Nagle usłyszeli głuchy trzask, gałąź się złamała i spadła z czymś na ziemię. Okazało się, że nie coś, tylko ktoś, a dokładniej Mary.

- Długo tam siedziałaś? - Olivia zmarszczyła brwi.

- Od początku waszego spotkania - dziewczyna podniosła się i otrzepała z ziemi.

- Jakim cudem jej nie zauważyliśmy? - zwrócił się do Wilde.

- No wiesz, mam taki dar - Mary zarzuciła włosami.

- Nic sobie nie zrobiłaś?- zapytała Olivia, podchodząc do przyjaciółki.

- Jeszcze żyje, ale chyba jakoś mnie ręka boli - złapała się za nadgarstek.

- Chodźmy do skrzydła szpitalnego - zaproponowała białowłosa.

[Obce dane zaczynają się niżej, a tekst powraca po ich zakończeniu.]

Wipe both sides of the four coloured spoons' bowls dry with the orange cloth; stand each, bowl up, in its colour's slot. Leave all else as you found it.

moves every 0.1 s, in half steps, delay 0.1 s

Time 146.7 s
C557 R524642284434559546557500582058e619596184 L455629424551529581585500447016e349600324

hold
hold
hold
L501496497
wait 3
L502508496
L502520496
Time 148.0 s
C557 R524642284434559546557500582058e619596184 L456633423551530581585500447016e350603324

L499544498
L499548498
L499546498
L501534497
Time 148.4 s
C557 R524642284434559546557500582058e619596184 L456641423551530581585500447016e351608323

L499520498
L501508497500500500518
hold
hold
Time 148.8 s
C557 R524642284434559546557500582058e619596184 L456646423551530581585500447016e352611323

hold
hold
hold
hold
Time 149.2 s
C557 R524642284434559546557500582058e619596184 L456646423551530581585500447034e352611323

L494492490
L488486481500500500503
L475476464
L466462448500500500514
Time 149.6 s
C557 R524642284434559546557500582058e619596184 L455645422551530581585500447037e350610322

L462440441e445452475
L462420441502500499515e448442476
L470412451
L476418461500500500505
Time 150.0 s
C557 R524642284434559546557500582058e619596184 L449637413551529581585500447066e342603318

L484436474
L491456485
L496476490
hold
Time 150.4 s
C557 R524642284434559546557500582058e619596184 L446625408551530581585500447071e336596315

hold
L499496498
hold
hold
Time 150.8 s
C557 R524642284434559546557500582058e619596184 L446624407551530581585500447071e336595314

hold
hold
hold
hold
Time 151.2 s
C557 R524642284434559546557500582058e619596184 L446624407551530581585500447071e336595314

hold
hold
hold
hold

- Nic mi nie będzie, tym bardziej to lewa ręka, ta którą nie pisze - machnęła nią, widać było, że ją boli.

- My lepiej już pójdziemy. Cześć Oliver - uśmiechnęła się do niego delikatnie na pożegnanie.

- Do zobaczenia, powrotu do zdrowia Mary - odpowiedział im chłopak.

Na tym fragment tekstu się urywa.